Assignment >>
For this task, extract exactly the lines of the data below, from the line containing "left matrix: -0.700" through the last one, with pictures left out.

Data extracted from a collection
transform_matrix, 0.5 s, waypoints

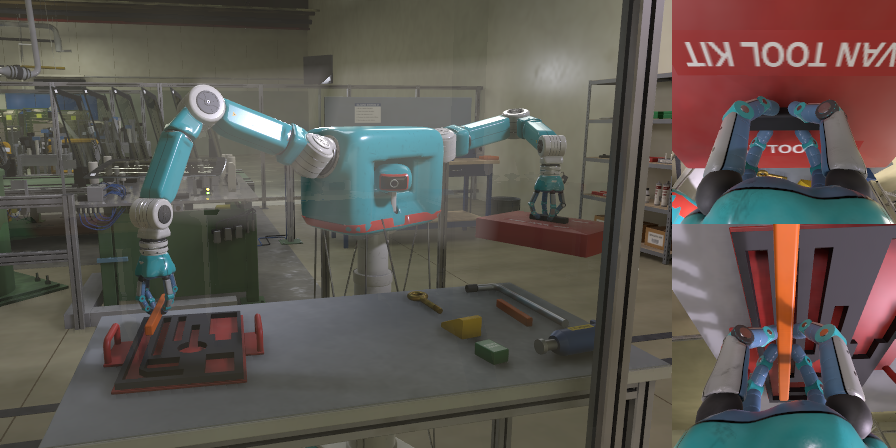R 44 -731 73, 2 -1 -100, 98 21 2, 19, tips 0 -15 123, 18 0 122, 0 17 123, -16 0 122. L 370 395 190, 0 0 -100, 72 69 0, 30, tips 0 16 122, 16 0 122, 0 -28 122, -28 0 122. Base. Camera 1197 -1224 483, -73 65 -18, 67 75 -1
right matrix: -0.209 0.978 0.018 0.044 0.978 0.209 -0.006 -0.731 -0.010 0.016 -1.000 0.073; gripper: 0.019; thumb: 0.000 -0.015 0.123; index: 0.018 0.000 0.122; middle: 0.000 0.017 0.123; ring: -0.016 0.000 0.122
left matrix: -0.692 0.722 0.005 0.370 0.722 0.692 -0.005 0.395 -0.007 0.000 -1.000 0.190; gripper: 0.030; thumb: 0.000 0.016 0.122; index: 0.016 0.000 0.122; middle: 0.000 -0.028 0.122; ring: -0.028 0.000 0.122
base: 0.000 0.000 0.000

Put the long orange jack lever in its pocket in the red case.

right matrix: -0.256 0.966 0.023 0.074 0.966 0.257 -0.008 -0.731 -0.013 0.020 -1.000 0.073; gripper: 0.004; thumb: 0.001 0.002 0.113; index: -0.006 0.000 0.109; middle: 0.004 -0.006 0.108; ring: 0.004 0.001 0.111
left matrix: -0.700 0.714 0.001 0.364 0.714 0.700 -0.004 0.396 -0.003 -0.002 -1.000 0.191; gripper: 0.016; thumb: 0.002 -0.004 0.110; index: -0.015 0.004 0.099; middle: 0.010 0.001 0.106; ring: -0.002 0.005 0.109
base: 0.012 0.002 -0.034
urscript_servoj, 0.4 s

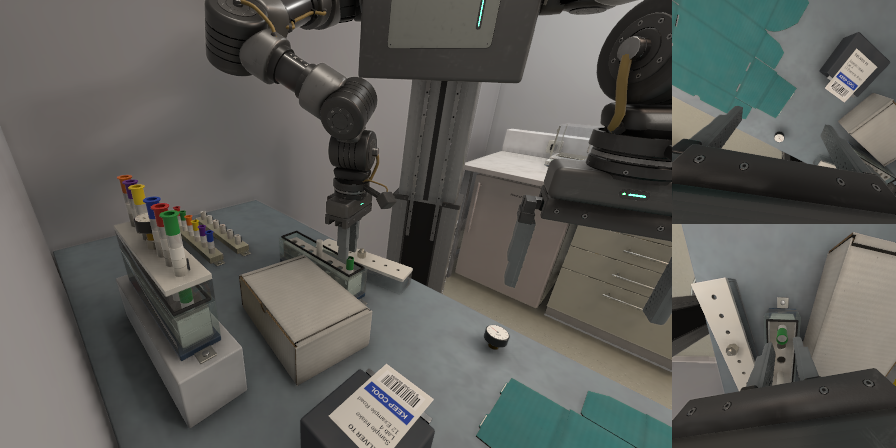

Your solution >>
left matrix: -0.700 0.714 0.001 0.364 0.714 0.700 -0.004 0.396 -0.003 -0.002 -1.000 0.191; gripper: 0.016; thumb: 0.002 -0.004 0.110; index: -0.015 0.004 0.099; middle: 0.010 0.001 0.106; ring: -0.002 0.005 0.109
base: 0.012 0.002 -0.034
urscript_servoj, 0.4 s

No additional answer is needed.